Based on the analysis and comparative review presented in this study, several key observations and practical conclusions emerge. Most reviews on this topic focus on hydropower potential, the main parameters of hydrokinetic turbines, and various methods for improving their efficiency, maintenance, and installation. This review provides a comparison between the performance results of various optimized hydrokinetic turbines and the actual energy characteristics of contemporary commercial turbines. The analysis demonstrates that optimizing the flow passage components—such as the rotor, shroud, and diffuser—can significantly enhance the efficiency of axial hydrokinetic turbines. Most experiments have been conducted in hydrodynamic channels with high blockage ratios, which do not comply with free-stream flow conditions. For instance, Vogel et al. [55] achieved a power coefficient (Cp) greater than 0.6 at a blockage ratio of 0.569. Among researchers conducting only numerical simulations, Cp values differ from those obtained through physical testing. For turbines without shrouds, physical experiments show Cp values ranging from 0.35 to 0.45, while numerical simulations report values between 0.3 and 0.61. For shrouded turbines, experimental Cp values range from 0.450 to 1.740, whereas numerical values fall between 0.199 and 0.607. Experimental validation is essential to confirm the accuracy of numerical results.
The Blade Element Momentum (BEM) method is frequently used in the optimization process due to its simple and easily applicable algorithm. When combined with modern numerical techniques—such as the panel method, vortex lattice method, and Computational Fluid Dynamics (CFD)—it enables the characterization of individual blade profiles, thereby extending the capabilities of the BEM method in predicting rotor power curves.
The results presented in this study can be effectively applied to the future design and optimization of axial hydrokinetic turbines. For instance, using the aforementioned numerical methods, the blade profile can be further optimized by refining profiles from the SG4063 and NACA 63-8XX series. The shape of the diffuser can also be improved for better performance at lower flow velocities. J. Reinecke et al. [66], for example, achieved a Cp value of 1.740 using an optimization approach that combined metamodeling via Support Vector Regression (SVR), Computational Fluid Dynamics (CFD), and Design of Experiments (DoE). SVR enables the prediction of the effects of various turbine geometric configurations on the power curves. These conclusions are particularly valuable for the design of low-power, decentralized energy systems in remote areas, where high efficiency at low flow velocities is essential. This highlights the practical value of turbine geometry optimization using modern numerical methods.
Considering the power coefficients of the partially optimized turbines discussed, it becomes clear that modern methods for the synthesis and analysis of axial hydrokinetic turbines can achieve significantly higher Cp values compared to those of commercially available turbines. To achieve better efficiency, all influencing parameters (such as the maximum blade thickness, thickness distribution along the blade length, chord, number of blades, and diffuser shape) must be simultaneously optimized for the specific operating conditions.

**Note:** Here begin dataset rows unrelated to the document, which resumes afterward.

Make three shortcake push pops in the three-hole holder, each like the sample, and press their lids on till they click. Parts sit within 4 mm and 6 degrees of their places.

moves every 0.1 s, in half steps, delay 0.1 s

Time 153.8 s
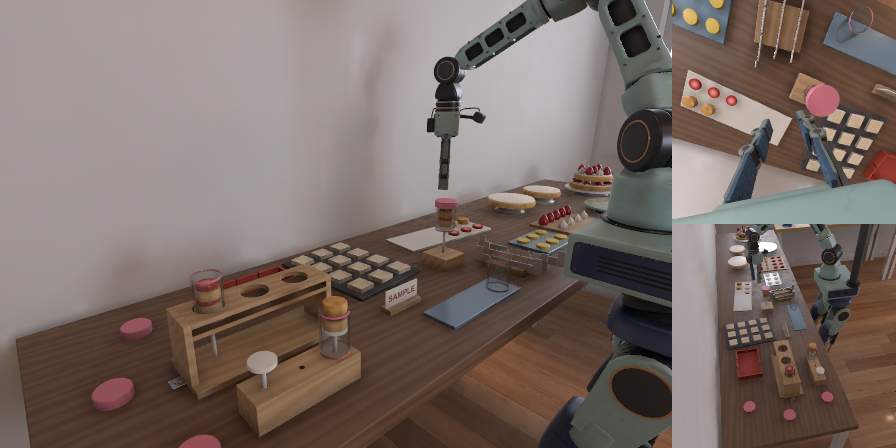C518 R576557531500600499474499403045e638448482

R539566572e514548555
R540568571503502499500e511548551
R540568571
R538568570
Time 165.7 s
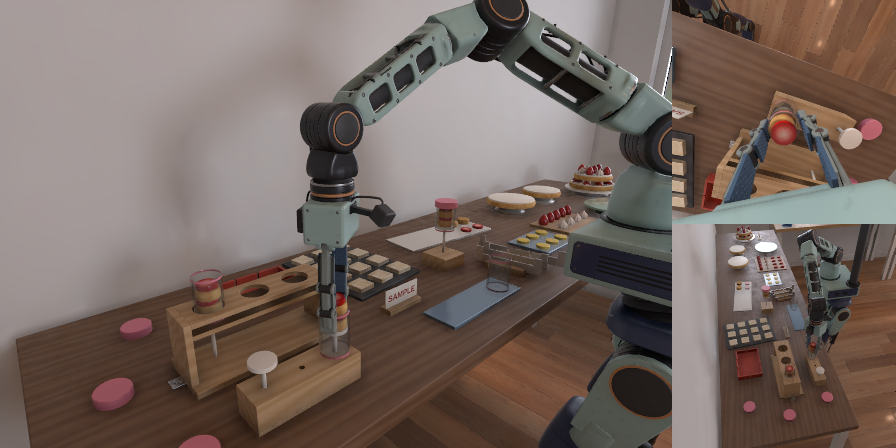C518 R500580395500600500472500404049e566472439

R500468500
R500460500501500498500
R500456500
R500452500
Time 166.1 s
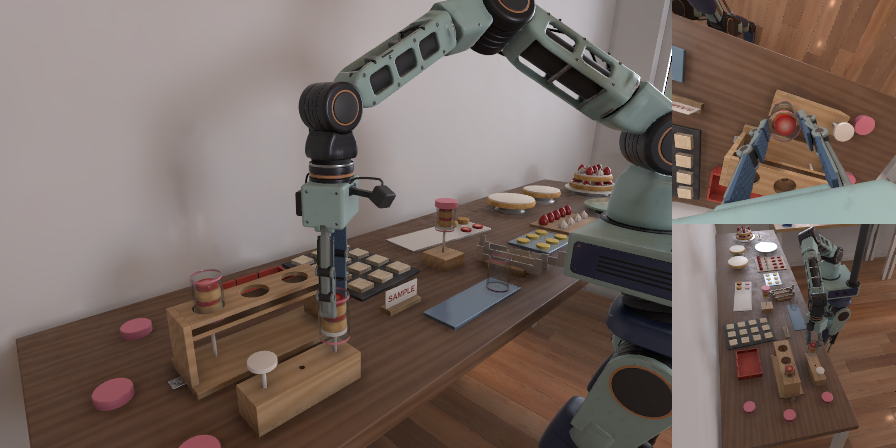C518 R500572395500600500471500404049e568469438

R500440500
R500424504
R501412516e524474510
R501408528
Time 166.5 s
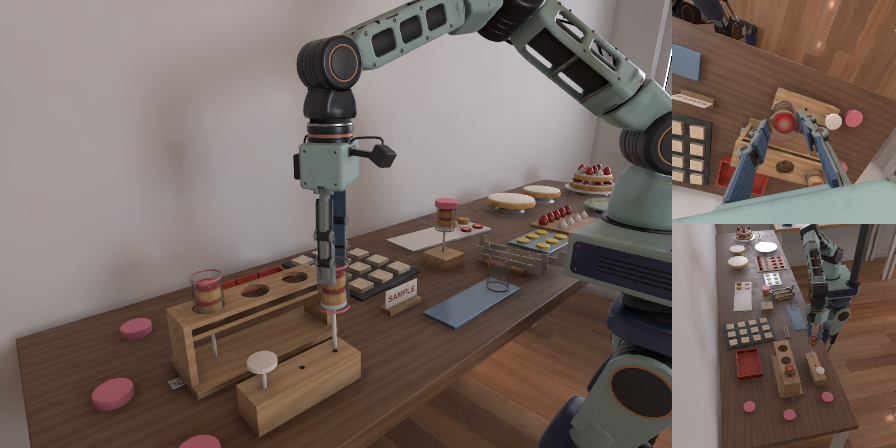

In some cases, synthesized rotors without a shroud even outperform the efficiency of market turbines with a shroud. For example, Hanzla et al. [60] achieved a Cp value of 0.45 following a physical experiment. The highest power coefficient (1.740) was achieved by J. Reinecke et al. [66] with a shrouded turbine. Both experiments were conducted in a hydrodynamic channel under free-stream conditions, ensuring the reliability of the experiments. The Cp value of 1.740 obtained is significantly higher than that of the small-power turbines currently available, regardless of whether they include the entire hydro unit or just the rotor
Future work should focus on the development of multi-objective optimization methods that integrate both hydrodynamic and structural criteria. Moreover, the validation of simulation outcomes through field-scale experimental studies in natural riverine environments is crucial for ensuring their practical applicability.

5. Conclusions

This review presented some of the key methods for the synthesis, analysis, and optimization of hydrokinetic turbines, as well as the conditions under which physical and numerical CFD studies should be conducted. The main contribution of this paper is the comparison of results from various numerical and physical experiments conducted by researchers in this field, confirming the impact of optimized flow passage components (blades, diffuser, blade cascade solidity) on the efficiency of the unit. It is evident that the greatest influence on operational efficiency is exerted by the blade cascade solidity and the diffuser geometry. For example, J. Reinecke et al. [66] achieved a Cp value of 1.740 after optimizing the diffuser, while Zhu et al. [71] achieved a Cp value of 0.447 with a four-blade rotor. The data clearly show that the Cp values obtained through numerical studies are generally higher than those observed in real-world applications. In CFD simulations, this may be due to the incorrect selection of turbulence models, boundary conditions, flow velocity profile, computational domain size, or rotor positioning relative to the inlet and outlet. In numerical and analytical methods, such deviations may arise from simplified models that do not account for flow separation and vortex formation in the inter-blade channel, as well as the impact of rotor blade cascade solidity on efficiency. However, numerical methods can be indicative in optimizing individual components of the flow passage of hydrokinetic turbines. However, to confirm their reliability, the data must be validated through physical experiments under conditions that ensure free-stream flow.

Author Contributions

Conceptualization, R.I.; methodology, R.I.; software, G.T.; validation, K.K., R.I. and B.Z.; formal analysis, G.T.; investigation, R.I.; resources, R.I.; data curation, K.K.; writing—original draft preparation, R.I.; writing—review and editing, R.I.; visualization, R.I. and B.Z; supervision, G.T.; project administration, G.T.; funding acquisition, G.T and K.K. All authors have read and agreed to the published version of the manuscript.

Funding

This study is financed by the European Union-Next Generation EU, through the National Recovery and Resilience Plan of the Republic of Bulgaria, project № BG-RRP-2.004-0005 and by the project KΠ-06-H67/8 “Development of a fluid-structural methodology for the study and modernization of HYDRAulic turbomachines, through the TECHnologies of virtual prototyping—HydraTech”.

Conflicts of Interest

The authors declare no conflict of interest.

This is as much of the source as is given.